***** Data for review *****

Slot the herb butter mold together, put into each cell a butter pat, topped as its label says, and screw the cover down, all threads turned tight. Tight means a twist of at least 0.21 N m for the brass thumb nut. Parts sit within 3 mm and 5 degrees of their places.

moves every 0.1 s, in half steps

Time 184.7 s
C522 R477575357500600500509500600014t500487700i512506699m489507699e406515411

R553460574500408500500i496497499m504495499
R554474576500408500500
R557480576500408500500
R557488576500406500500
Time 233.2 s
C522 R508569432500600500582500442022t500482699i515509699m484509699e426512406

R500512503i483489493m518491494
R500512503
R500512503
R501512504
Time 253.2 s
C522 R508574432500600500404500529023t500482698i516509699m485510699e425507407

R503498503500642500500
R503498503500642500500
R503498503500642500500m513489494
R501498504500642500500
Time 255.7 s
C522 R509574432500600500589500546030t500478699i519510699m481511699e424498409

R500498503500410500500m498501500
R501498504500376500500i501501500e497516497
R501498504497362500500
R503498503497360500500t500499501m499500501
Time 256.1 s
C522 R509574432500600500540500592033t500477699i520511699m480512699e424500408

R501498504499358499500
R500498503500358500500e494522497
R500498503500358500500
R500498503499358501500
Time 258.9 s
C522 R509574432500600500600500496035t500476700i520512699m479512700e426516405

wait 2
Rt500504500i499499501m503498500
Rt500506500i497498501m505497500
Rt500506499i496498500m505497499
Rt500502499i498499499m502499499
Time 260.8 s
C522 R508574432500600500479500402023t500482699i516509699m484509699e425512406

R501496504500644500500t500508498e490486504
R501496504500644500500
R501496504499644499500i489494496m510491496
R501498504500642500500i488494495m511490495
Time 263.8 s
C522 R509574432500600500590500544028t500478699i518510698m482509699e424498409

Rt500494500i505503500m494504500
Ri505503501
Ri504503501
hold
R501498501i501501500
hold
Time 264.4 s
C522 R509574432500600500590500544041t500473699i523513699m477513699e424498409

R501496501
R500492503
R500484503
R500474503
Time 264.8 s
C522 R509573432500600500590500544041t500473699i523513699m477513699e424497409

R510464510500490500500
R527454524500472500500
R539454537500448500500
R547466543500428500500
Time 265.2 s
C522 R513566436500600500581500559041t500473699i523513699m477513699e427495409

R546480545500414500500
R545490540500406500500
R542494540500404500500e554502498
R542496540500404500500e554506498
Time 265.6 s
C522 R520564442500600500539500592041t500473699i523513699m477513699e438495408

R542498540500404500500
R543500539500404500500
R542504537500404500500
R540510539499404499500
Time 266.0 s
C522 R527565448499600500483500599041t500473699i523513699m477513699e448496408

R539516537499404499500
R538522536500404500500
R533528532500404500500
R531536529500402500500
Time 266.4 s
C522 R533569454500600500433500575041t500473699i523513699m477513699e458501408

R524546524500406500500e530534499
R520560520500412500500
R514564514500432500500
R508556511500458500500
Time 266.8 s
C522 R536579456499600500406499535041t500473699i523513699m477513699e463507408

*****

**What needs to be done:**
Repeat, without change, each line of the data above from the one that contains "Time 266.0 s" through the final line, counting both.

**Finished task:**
Time 266.0 s
C522 R527565448499600500483500599041t500473699i523513699m477513699e448496408

R539516537499404499500
R538522536500404500500
R533528532500404500500
R531536529500402500500
Time 266.4 s
C522 R533569454500600500433500575041t500473699i523513699m477513699e458501408

R524546524500406500500e530534499
R520560520500412500500
R514564514500432500500
R508556511500458500500
Time 266.8 s
C522 R536579456499600500406499535041t500473699i523513699m477513699e463507408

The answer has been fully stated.